Nevertheless, forms of radical leftism continued to exist in Mongolia throughout the early 1920s, particularly among the "Revolutionary Union of Youth of Mongolia". It was established in August 1921 and organized for social equality, increased literacy, women's liberation, anti-clericalism and the abolition of serfdom. They criticized the sluggish implementation of social reforms and refused to submit to the ruling party, noting that "much things remain as before: the princes oppress, keeping the old order, ignoring the people's situation, guided by hereditary rights and resisting the People's Government." The People's Party denounced the union as anarchist rebels and the prime minister Dogsomyn Bodoo called for the implementation of extreme measures to suppress it. In response, the union armed themselves and called for the removal of government officials that opposed them, but the Buryat revolutionary Rinchingiin Elbegdorj prevented any armed confrontation from taking place. The Communist International, concerned by the heterogeneous nature of the Mongolian revolutionary movement, ordered its Bolshevization. It later oversaw the formal subjugation of the Youth Union to the People's Party, further eliminating dissent to single-party rule.
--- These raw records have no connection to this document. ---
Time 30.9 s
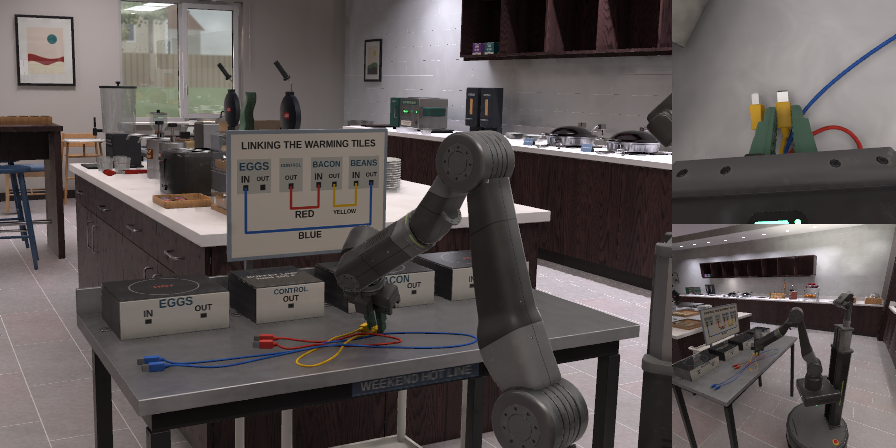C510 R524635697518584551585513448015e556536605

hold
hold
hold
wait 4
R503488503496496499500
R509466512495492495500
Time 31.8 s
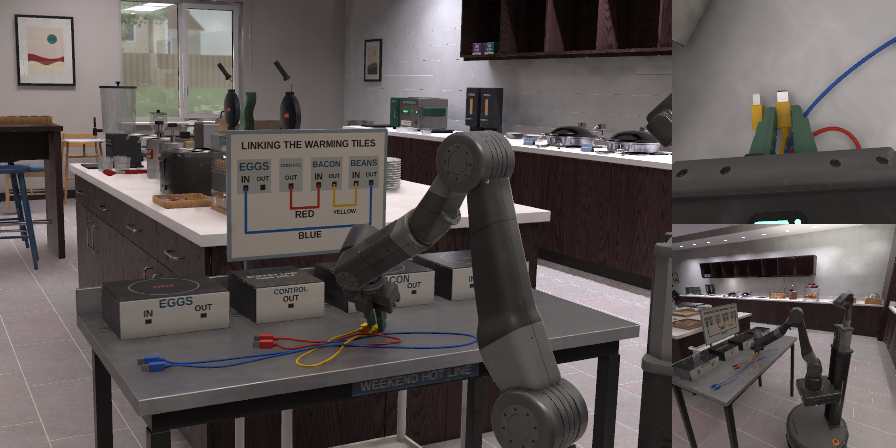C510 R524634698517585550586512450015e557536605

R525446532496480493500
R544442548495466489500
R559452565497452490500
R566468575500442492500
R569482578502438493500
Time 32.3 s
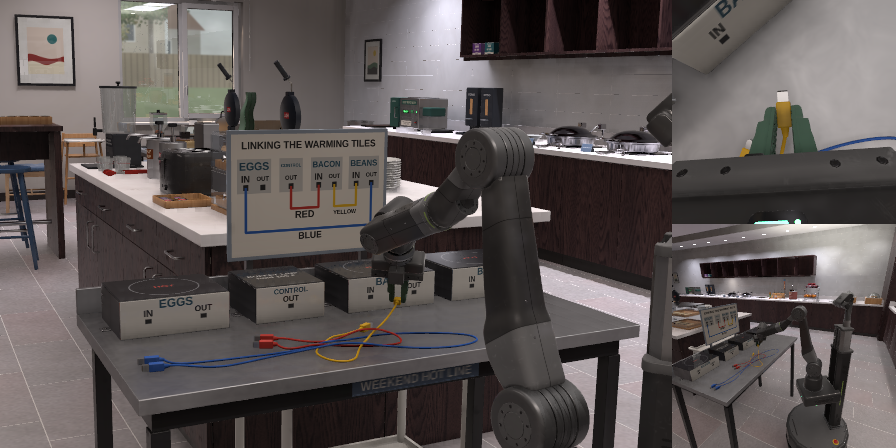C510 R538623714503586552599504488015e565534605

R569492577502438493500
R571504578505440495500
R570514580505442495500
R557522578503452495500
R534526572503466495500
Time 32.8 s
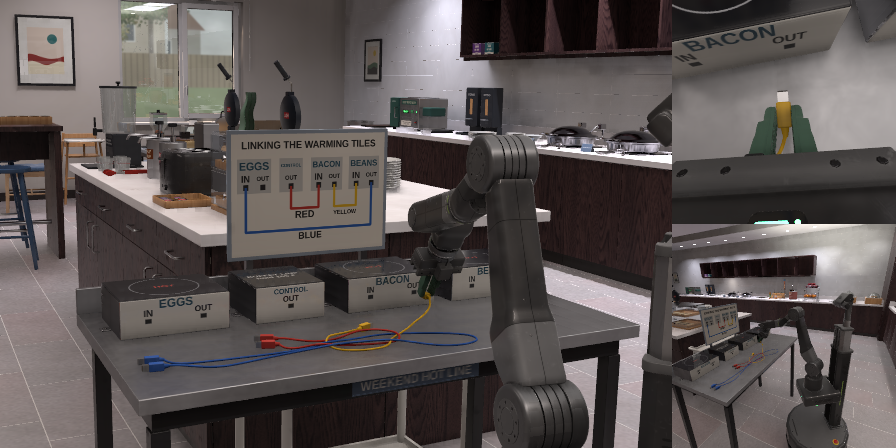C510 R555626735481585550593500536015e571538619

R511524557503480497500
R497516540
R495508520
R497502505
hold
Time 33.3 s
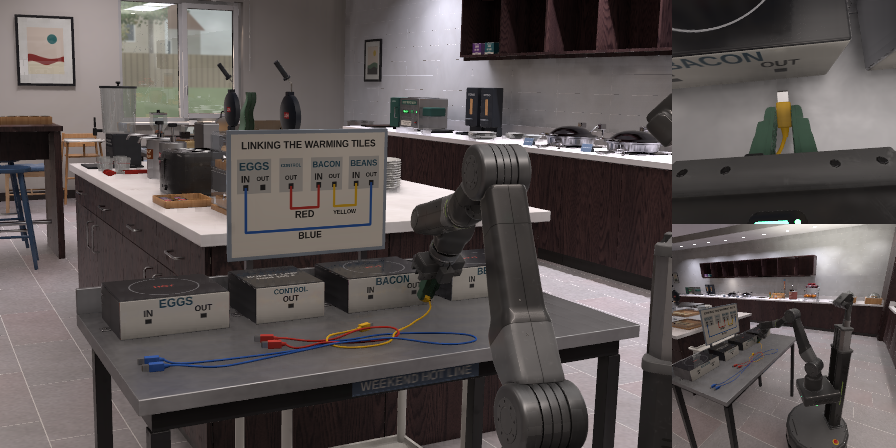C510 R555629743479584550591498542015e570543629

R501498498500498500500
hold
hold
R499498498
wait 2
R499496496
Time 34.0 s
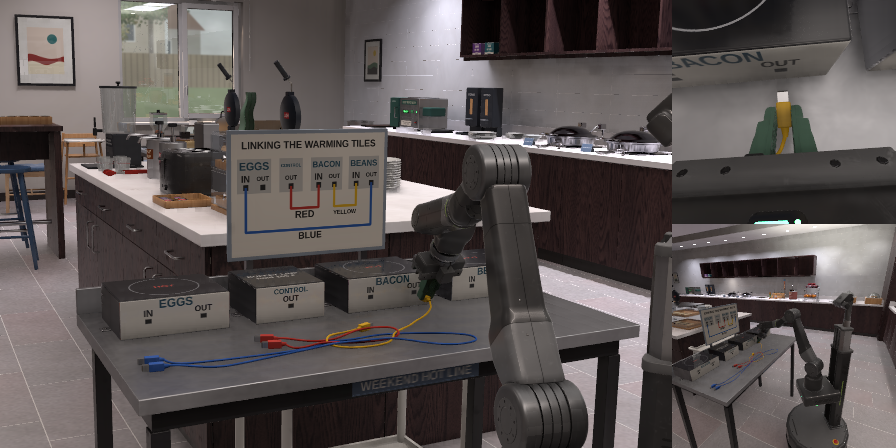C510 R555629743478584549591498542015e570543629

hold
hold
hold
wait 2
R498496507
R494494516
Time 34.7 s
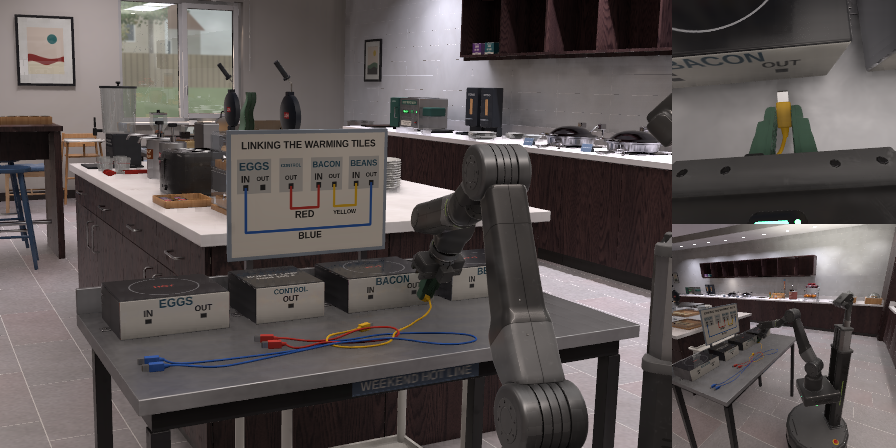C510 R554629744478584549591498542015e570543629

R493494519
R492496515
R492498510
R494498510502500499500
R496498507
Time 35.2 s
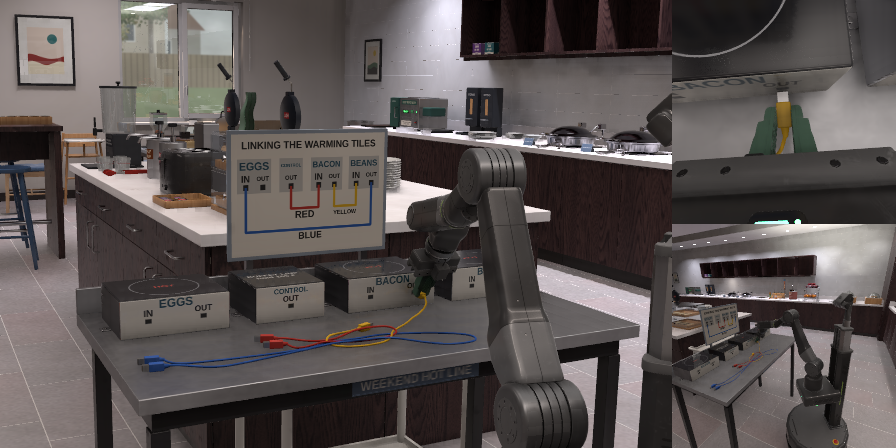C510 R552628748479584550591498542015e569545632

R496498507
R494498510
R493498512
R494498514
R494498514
The Arats, who were being marginalized by the nobility and party officials, continued to push for social reforms - even managing to achieve some in Tuva. However, the nobility continued to hold onto power and the feudal marginalization of Arats continued. In response, many Arats formed Chuduruk Nam, an armed anarchist militant group with the goal of protecting the Arats from the oppressive practices of the nobility and party officials. The organization confiscated cattle and property from the wealthy, attacked corrupt party officials, encouraged free love and promoted sanitation and hygiene.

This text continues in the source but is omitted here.